Concrètement, sa structure est similaire à l’œstrogène, l'hormone féminine. L'exposition au bisphénol A dès le plus jeune âge peut ainsi causer une diminution du nombre de spermatozoïdes chez les garçons et une puberté précoce. Bébés, les enfants sont "encore en développement et leurs organes sont très sensibles aux perturbations", ajoute Chloe Topping, soulignant que les perturbateurs endocriniens peuvent agir à "des concentrations très faibles".

Une dose "insignifiante"?

"Les tétines sont souvent l'un des premiers articles que les parents achètent, et ils ne s'attendent pas à exposer leurs enfants à des produits chimiques perturbateurs endocriniens dès le premier jour", déplore Hana Hoffmannová, rédactrice en chef de la revue de dTest, citée par le média britannique.

En tout, les chercheurs se sont procuré 19 tétines pour bébés en République tchèque, en Slovénie et en Hongrie, ainsi que deux sur la plateforme en ligne Temu. Ils ont placé chaque tétine dans une solution de salive artificielle pendant 30 minutes à 37 °C pour reproduire des conditions semblables au mâchouillage d'un enfant. L'extrait obtenu a ensuite été analysé pour déterminer sa teneur en BPA.

Résultat? Le produit chimique a été détecté sur quatre tétines, dont la sucette Curaprox "Baby Grow with Love" qui présentait une concentration de BPA de 19 microgrammes par kilo. Curaden, le fabricant, a trouvé les mêmes données après coup et témoigné de sa "surprise".

"Par mesure de précaution et conformément à notre engagement qualité, Curaden a immédiatement décidé de retirer proactivement du marché les sucettes concernées et de proposer un remboursement à tous les clients concernés", a déclaré le porte-parole, repris par The Guardian.

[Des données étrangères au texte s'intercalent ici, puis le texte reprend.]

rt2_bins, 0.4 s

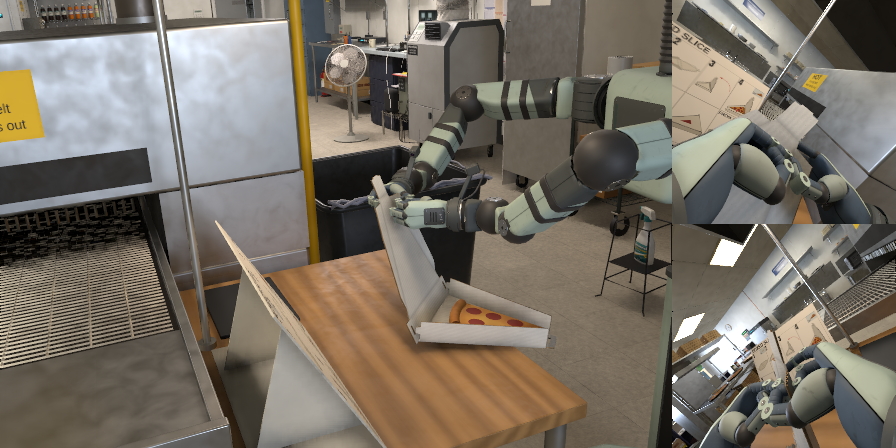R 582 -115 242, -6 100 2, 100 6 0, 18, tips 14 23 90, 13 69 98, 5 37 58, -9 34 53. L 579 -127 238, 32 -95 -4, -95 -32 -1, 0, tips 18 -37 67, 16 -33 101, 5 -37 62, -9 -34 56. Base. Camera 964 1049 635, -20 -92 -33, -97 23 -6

Dans la tétine Sophie la Girafe pourtant vendue comme en "caoutchouc naturel", il a été retrouvé 3 microgrammes de BPA par kilo. Soit légèrement plus que sur la Philips Avent Ultra Air, également présentée comme "sans BPA", et sur une tétine Temu, avec 2 microgrammes par kilo chacune.

Philips a indiqué avoir effectué des analyses ultérieures et n'avoir détecté aucune trace de BPA, tandis que Sophie la Girafe s'est défendu en affirmant que la quantité détectée était "insignifiante".

Une réglementation européenne floue

"Nous n'avons plus de tétines à notre catalogue depuis un certain temps. En tout état de cause, tous nos produits sont soumis à des tests exclusifs avant leur commercialisation, réalisés par un laboratoire accrédité", a déclaré un porte-parole de Vulli, le créateur de la marque tricolore.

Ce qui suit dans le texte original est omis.